Das mohnrote Meer - Roman
Nachmittag, fünfhundert Meilen östlich von Ghazipur, machte sich Azad Naskar – allgemein bekannt unter seinem Spitznamen Jodu – ebenfalls bereit, die Reise anzutreten, die ihn vor den Bug der Ibis und in Ditis Schrein bringen sollte. Zuvor hatte Jodu in dem Dorf Naskarpara seine Mutter beerdigt und von einer seiner letzten Münzen einen Mullah-Sahib dafür bezahlt, dass er an dem frisch ausgehobenen Grab aus dem Koran las. Das Dorf lag etwa fünfzehn Meilen von Kalkutta entfernt in einer gesichtslosen Schlick- und Mangrovenlandschaft am Rande der Sundarbans. Es war eine ungeordnete Ansammlung von Hütten, die sich um das Grabmal des Sufi-Fakirs drängten, der die Bewohner vor einigen Generationen zum Islam bekehrt hatte. Ohne sein Grabmal wäre das Dorf vielleicht längst wieder im Schlick versunken, denn die Bewohner gehörten nicht zu den Menschen, die lange an einem Ort verweilen. Die meisten schweiften auf dem Wasser umher und verdienten ihr Brot als Schiffer, Fährleute und Fischer. Es waren bescheidene Leute; nur wenige von ihnen
besaßen genug Ehrgeiz oder Tatendrang, sich um Arbeit auf Seeschiffen zu bemühen, und von diesen wenigen hatte sich keiner je so sehnlich gewünscht, Laskare zu werden, wie Jodu. Hätte der Gesundheitszustand seiner Mutter es erlaubt, hätte er das Dorf längst verlassen, doch angesichts der Familienverhältnisse musste er damit rechnen, dass sich ohne ihn niemand mehr um sie gekümmert hätte. Während der Dauer ihrer Krankheit hatte er sie ungeduldig und doch liebevoll gepflegt und alles getan, um ihr in ihren letzten Lebenstagen ein wenig Wohlbehagen zu verschaffen. Eines musste er nun noch für sie erledigen, dann war er frei und konnte zu den Ghat-Serangs gehen, den Männern, die Laskaren für Hochseeschiffe anheuerten.

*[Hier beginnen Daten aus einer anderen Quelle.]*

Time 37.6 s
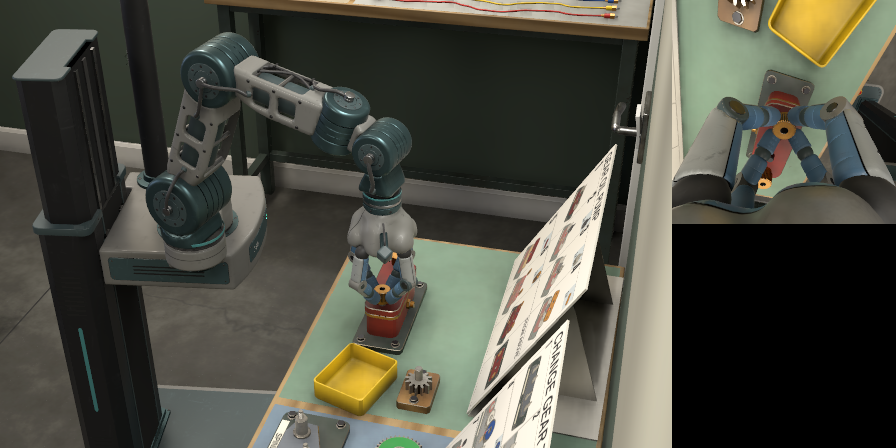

Auch Jodu war der Sohn eines Schiffers, und er war – nach eigener Einschätzung – kein Kind mehr. An seinem Kinn sprossen die Haare plötzlich so üppig, dass sie einen wöchentlichen Gang zum Barbier erforderlich machten. Doch die Veränderungen seiner Körperbeschaffenheit waren so neu und so vulkanisch, dass er sich erst noch an sie gewöhnen musste. Sein Körper glich einem soeben aus dem Meer emporgestiegenen rauchenden Krater, der noch der Erforschung harrt. Über seine linke Augenbraue zog sich eine tiefe Narbe, Zeugnis eines Missgeschicks in Kindertagen; aus der Ferne sah es aus, als hätte er nicht zwei, sondern drei Brauen. Diese Entstellung – sofern man sie so nennen konnte – verlieh seiner Erscheinung etwas Besonderes, und Jahre später, als die Zeit kam, da er in Ditis Schrein einzog, bestimmte sie ihre Skizze von ihm: drei leicht abgewinkelte Striche in einem Oval.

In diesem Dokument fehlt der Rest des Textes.